Two-phase preprocessing¶

lmsy_w2v_rfs can construct multi-word expressions (MWEs) in two phases before Word2Vec sees a single token. Each phase catches a different class of MWE. Phase 2 (statistical) always runs; Phase 1a (parser-based) runs only when you select a parser backend — the default preprocessor="none" skips it.

The flow¶

flowchart LR
    RAW[Raw documents] --> P1A["Phase 1a: parser-based\nlemmatize, NER mask,\nUD MWE join"]
    P1A --> P1B["Phase 1b (optional):\nstatic MWE list\npost-pass"]
    P1B --> CLEAN["Clean:\nlowercase, drop punctuation,\ndrop SRAF stopwords"]
    CLEAN --> P2["Phase 2: gensim Phrases\nbigram pass, trigram pass\n(statistical)"]
    P2 --> W2V[Word2Vec input]

    style P1A fill:#e8f4f8,stroke:#2c7a96
    style P2 fill:#fef3e8,stroke:#c16d19

Phase 1a: parser-based, syntactic¶

The configured parser tokenizes, lemmatizes, tags named entities, and joins tokens linked by Universal Dependencies v2 labels fixed, flat, compound, and compound:prt. Five backends are available through Config.preprocessor:

value	Needs	Strength
`"none"` (default)	nothing	Whitespace tokenize + lowercase; zero dependencies, runs out of the box
`"static"`	`nltk` only	Deterministic curated-list pass; no parser
`"spacy"`	`[spacy]` extra and a model	Fastest parser; best NER; 0% `fixed` or `compound:prt` recall
`"corenlp"`	`[corenlp]` extra and Java 8+	Paper-exact; 76% syntactic MWE recall; best JVM thread scaling
`"stanza"`	`[stanza]` extra	Python-native; 57% syntactic MWE recall; slowest on CPU

The default, "none", does no parsing — it just splits on whitespace and lowercases. It is the zero-friction starting point and is the right choice when your input is already tokenized, or when you simply want to try the package; Phase 2 and Word2Vec still produce useful dictionaries. The parser backends add value when you want their Phase 1a signals: lemmatization (so the seed integrity matches integrities/integrated) and NER masking (so firm names like Apple are replaced with [NER:TYPE] placeholders and cannot enter a dictionary). For paper-faithful Phase 1a, choose "corenlp"; for a fast Java-free parser, choose "spacy".

Phase 1b: optional static MWE list¶

After the main preprocessor runs, a curated MWE list (Config.mwe_list) can join anything the parser missed. The packaged "finance" list is a hand-curated ~246-entry file of UD fixed prepositional phrases and earnings-call jargon. Pass mwe_list="finance" to opt in.
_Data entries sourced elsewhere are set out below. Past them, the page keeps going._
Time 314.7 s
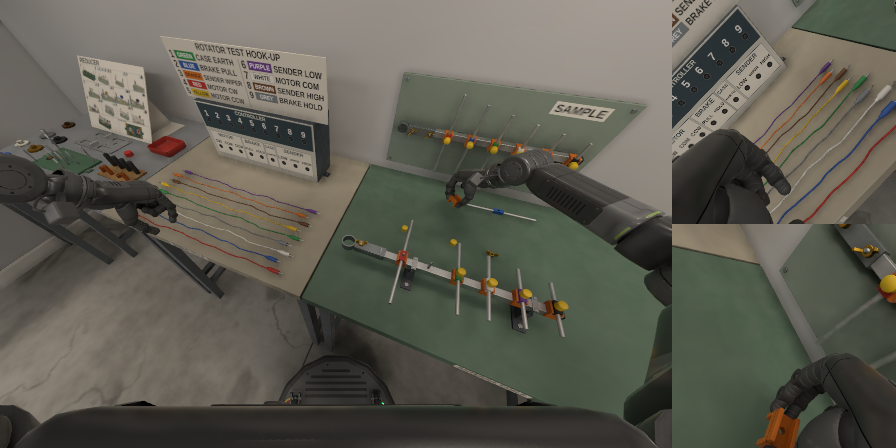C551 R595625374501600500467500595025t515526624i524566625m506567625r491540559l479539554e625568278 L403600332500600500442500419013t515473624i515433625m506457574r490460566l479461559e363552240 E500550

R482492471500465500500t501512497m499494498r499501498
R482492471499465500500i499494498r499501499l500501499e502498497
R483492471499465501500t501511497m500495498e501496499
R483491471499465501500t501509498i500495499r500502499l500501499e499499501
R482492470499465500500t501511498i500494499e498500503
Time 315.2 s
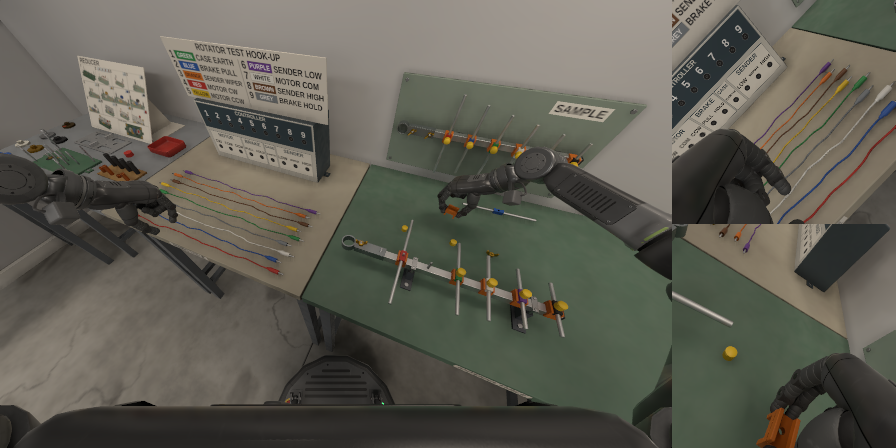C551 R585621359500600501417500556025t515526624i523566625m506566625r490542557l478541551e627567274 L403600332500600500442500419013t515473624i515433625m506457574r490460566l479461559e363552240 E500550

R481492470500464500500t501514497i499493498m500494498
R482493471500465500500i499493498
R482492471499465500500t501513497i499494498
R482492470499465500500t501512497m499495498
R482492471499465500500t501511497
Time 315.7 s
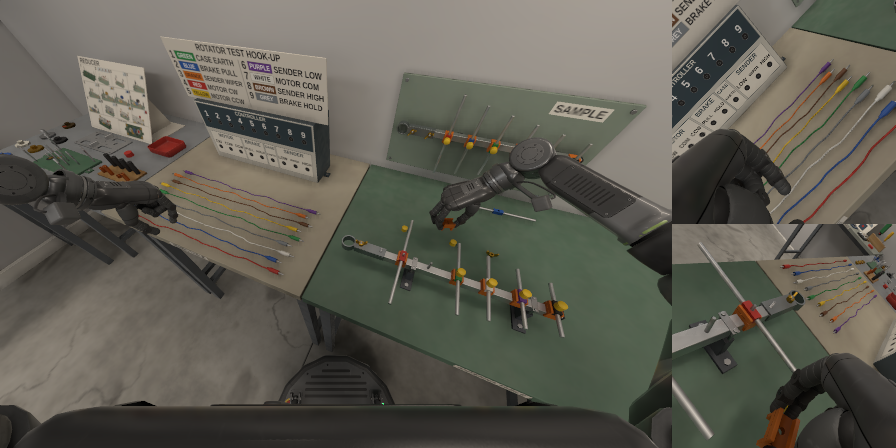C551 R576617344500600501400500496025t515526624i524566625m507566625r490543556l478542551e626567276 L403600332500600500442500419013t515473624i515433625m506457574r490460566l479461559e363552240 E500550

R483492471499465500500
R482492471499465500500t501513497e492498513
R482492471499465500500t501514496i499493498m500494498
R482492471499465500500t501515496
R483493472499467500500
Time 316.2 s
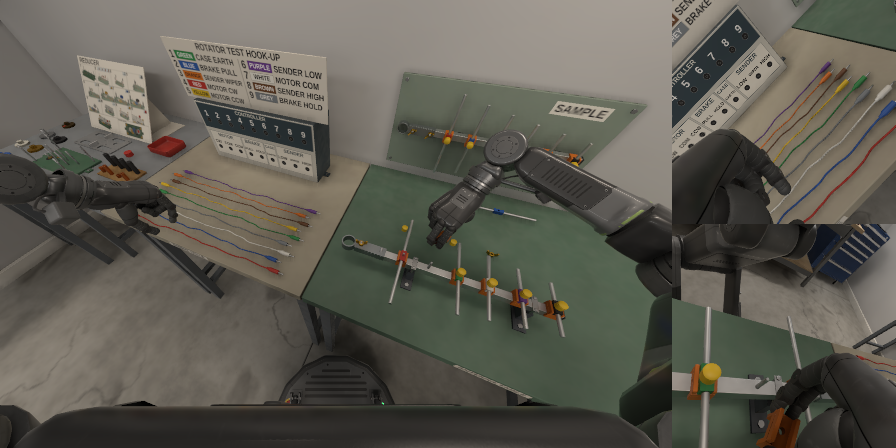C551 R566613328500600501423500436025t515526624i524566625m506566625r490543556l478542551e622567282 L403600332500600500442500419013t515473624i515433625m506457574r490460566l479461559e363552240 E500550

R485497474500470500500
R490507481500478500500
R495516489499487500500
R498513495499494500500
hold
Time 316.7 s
Phase 2: statistical, gensim Phrases¶

After cleaning, gensim's Phrases runs one bigram pass and (by default) one trigram pass on the corpus itself. It learns high-frequency co-occurrences that no parser will flag, because they are collocations rather than grammatical units.

What each phase catches¶

The two phases are complementary because they rely on different signals:

MWE	Caught by	Why
`customer_commitment`	Phase 1a	UD `compound` between two nouns
`with_respect_to`	Phase 1a	UD `fixed` prepositional phrase
`roll_out`	Phase 1a	UD `compound:prt` phrasal verb
`forward_looking_statement`	Phase 2	High-frequency collocation, no UD label
`fourth_quarter`	Phase 2	Domain collocation, no UD label

Phase 1a is grammar-driven and catches syntactic patterns that appear once or twice in the corpus. Phase 2 is frequency-driven and catches idiomatic phrasings that occur often enough to dominate their constituent words' co-occurrence statistics. Phase 2 runs by default; Phase 1a is enabled by choosing a parser backend (spacy, corenlp, or stanza). The full benchmark behind this design, including NER quality and throughput numbers, lives in Preprocessor comparison.